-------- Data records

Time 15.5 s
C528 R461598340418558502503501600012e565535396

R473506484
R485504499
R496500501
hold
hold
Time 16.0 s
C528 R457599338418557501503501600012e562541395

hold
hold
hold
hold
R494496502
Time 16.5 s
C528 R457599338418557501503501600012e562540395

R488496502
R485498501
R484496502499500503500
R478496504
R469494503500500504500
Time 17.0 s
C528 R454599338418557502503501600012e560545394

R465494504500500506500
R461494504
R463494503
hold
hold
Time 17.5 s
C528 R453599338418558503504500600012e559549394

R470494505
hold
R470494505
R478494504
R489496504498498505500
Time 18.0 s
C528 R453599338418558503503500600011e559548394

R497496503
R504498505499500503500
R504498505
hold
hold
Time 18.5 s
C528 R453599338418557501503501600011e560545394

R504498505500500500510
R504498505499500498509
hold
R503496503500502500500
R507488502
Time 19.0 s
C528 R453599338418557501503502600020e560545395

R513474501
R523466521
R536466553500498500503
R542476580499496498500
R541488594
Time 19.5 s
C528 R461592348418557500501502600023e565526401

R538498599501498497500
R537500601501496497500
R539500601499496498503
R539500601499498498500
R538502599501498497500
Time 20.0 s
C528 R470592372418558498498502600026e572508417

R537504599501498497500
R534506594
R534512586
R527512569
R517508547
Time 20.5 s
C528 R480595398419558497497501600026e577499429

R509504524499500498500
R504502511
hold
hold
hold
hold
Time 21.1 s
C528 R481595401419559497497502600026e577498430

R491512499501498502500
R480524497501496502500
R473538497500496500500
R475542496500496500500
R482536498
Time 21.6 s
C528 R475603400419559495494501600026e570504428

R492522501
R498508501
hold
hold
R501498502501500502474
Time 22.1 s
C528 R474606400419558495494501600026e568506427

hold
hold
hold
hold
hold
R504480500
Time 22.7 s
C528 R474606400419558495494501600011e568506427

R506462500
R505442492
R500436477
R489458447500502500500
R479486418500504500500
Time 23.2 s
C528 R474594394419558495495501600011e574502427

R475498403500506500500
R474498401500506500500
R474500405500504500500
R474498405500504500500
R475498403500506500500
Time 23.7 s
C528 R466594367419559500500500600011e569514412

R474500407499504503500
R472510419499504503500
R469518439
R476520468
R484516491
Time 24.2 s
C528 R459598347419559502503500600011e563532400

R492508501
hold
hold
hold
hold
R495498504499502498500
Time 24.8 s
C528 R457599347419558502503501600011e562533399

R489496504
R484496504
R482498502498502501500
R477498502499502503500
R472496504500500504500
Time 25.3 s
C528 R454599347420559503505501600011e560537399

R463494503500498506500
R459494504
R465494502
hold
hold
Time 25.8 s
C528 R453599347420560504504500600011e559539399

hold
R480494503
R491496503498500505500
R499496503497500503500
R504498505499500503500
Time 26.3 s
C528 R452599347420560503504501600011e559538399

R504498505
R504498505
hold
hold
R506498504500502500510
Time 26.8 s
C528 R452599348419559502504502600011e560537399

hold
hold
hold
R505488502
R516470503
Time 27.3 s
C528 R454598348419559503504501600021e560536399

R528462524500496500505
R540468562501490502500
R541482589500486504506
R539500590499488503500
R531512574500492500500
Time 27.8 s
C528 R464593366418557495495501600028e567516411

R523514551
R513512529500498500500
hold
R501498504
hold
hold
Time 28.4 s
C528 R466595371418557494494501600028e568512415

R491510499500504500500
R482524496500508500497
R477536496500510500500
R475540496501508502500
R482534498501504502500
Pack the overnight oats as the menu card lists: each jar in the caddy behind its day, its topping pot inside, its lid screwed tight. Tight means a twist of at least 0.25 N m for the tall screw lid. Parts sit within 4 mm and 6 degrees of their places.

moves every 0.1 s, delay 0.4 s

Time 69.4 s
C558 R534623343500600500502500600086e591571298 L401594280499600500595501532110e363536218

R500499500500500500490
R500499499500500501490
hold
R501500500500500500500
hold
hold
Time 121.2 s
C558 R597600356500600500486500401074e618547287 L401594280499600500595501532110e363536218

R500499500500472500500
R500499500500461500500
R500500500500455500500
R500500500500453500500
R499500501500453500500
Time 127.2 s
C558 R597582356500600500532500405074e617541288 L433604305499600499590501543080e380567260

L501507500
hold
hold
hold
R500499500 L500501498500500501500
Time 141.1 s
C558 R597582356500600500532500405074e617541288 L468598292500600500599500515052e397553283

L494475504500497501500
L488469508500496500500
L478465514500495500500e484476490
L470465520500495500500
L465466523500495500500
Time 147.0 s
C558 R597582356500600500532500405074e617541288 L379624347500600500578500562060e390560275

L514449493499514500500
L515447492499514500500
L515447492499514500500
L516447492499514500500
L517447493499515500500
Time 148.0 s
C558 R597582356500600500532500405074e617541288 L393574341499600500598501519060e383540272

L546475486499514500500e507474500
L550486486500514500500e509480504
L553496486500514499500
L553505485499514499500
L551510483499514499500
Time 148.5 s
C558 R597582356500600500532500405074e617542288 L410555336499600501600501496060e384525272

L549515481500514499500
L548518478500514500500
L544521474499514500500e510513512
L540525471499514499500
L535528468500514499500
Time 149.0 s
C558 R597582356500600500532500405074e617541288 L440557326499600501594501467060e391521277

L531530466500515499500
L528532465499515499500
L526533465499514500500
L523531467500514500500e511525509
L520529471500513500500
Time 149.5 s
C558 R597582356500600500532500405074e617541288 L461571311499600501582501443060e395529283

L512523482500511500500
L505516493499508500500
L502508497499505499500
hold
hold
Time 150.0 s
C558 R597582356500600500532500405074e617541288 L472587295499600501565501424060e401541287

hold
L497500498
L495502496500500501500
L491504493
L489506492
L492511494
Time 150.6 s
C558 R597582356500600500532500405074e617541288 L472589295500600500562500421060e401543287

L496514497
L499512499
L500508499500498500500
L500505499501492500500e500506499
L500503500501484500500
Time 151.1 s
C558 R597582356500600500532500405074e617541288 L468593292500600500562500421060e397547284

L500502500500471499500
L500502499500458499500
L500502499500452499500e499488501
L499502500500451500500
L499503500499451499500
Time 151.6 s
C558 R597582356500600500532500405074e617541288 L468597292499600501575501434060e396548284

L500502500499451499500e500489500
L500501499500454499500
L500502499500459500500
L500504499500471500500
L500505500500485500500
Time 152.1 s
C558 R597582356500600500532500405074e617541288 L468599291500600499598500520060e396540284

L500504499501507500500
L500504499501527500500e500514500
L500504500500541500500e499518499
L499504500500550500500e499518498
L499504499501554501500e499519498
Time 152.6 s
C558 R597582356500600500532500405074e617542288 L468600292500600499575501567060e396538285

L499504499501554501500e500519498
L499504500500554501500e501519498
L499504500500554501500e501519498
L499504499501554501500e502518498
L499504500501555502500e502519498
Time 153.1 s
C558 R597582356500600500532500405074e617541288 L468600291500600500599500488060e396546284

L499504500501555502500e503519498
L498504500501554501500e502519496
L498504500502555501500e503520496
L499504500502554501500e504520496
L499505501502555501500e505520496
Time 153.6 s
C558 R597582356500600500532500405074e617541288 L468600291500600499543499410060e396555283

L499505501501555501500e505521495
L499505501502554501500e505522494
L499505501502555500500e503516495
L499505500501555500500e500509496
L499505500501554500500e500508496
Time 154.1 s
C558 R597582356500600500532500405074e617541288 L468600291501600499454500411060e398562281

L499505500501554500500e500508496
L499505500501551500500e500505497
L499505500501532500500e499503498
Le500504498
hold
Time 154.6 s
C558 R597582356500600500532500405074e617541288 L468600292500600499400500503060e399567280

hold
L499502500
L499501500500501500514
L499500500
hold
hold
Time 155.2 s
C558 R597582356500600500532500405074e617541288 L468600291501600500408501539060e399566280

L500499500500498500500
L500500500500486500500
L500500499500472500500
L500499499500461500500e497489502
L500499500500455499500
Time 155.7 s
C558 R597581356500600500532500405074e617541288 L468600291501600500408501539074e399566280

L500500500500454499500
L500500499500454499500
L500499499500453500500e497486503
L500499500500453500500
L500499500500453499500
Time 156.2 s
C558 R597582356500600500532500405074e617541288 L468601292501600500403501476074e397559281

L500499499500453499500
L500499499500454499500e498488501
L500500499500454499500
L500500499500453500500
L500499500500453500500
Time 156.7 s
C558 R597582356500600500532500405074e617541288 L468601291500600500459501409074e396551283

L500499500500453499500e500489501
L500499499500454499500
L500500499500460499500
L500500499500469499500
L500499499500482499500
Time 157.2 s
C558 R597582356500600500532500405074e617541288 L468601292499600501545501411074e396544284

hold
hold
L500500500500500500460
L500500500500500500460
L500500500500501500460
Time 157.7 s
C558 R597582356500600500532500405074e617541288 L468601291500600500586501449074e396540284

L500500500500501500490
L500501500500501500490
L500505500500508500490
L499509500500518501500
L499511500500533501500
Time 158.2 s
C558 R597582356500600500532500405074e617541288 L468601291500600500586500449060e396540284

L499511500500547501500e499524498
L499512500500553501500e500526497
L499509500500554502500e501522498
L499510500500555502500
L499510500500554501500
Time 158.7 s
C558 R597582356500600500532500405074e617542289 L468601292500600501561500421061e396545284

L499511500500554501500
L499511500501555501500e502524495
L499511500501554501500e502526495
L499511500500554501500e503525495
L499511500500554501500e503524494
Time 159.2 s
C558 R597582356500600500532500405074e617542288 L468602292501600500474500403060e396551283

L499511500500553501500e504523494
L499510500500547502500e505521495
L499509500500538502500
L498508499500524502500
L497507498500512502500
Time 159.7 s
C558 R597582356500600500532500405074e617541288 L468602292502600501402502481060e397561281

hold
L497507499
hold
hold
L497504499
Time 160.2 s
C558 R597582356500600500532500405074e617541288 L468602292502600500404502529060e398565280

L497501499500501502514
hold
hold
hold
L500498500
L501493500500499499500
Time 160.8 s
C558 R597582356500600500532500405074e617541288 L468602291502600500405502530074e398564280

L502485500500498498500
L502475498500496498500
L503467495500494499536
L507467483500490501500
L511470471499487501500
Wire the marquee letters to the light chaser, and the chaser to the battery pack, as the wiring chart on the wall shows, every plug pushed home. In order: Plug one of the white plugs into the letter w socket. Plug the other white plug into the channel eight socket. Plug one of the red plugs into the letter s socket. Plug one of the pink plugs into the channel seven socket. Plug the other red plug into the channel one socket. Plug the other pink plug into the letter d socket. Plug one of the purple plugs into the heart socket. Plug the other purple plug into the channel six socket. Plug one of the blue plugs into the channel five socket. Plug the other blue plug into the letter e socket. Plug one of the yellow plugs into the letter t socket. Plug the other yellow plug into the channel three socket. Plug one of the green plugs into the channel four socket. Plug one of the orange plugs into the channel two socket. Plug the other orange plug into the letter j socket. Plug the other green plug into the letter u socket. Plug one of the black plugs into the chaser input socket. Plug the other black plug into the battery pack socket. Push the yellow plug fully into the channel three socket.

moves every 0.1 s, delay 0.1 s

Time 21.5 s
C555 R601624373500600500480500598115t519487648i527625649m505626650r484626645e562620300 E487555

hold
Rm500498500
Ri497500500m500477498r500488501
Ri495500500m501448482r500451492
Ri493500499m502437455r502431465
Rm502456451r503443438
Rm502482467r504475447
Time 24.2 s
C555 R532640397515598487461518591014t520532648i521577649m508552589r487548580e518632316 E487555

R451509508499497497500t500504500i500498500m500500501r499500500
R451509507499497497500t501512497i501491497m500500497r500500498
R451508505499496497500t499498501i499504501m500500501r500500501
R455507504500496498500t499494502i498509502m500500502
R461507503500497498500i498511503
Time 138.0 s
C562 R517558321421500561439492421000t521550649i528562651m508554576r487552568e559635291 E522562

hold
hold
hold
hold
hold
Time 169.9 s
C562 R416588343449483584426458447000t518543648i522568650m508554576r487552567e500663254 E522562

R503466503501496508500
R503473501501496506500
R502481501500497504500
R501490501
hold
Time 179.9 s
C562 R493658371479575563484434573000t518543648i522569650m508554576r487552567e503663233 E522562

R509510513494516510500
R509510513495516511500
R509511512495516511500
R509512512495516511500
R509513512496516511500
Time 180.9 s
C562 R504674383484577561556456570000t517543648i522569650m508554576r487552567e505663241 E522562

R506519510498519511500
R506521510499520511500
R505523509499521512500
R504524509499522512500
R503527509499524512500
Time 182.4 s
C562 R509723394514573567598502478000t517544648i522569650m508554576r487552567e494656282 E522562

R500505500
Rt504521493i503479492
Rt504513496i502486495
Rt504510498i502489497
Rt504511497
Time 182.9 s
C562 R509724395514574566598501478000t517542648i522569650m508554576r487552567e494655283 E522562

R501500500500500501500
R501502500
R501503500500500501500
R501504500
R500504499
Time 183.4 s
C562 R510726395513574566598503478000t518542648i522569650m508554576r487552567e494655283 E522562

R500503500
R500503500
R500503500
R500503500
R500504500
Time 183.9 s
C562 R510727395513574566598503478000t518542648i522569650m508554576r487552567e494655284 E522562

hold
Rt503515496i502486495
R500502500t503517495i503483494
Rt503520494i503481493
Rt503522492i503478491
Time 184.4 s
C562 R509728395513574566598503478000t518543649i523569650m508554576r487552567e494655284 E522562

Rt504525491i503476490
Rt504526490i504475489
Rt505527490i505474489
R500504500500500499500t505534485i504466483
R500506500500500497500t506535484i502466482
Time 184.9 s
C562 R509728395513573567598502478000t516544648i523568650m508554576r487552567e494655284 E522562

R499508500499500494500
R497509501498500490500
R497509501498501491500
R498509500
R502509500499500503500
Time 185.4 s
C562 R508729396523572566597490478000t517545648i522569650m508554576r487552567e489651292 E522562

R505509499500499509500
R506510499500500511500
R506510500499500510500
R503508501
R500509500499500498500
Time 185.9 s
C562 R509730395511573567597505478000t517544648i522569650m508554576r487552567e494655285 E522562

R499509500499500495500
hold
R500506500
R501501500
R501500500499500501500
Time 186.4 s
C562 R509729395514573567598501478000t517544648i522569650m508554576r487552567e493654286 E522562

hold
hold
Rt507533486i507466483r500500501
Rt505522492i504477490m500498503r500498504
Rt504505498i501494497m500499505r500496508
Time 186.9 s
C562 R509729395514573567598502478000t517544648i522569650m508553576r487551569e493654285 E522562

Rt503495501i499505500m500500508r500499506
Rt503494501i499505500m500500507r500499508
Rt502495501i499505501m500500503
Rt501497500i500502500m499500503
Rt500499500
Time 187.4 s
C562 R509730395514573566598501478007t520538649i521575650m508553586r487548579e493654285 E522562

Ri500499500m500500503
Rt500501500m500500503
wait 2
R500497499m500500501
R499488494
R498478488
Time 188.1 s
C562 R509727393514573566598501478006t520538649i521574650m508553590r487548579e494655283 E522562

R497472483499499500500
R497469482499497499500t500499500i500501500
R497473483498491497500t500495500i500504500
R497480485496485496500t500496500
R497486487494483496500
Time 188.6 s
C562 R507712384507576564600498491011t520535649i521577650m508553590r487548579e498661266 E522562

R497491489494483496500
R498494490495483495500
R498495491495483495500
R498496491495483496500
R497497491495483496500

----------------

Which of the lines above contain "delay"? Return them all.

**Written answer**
moves every 0.1 s, delay 0.4 s
moves every 0.1 s, delay 0.1 s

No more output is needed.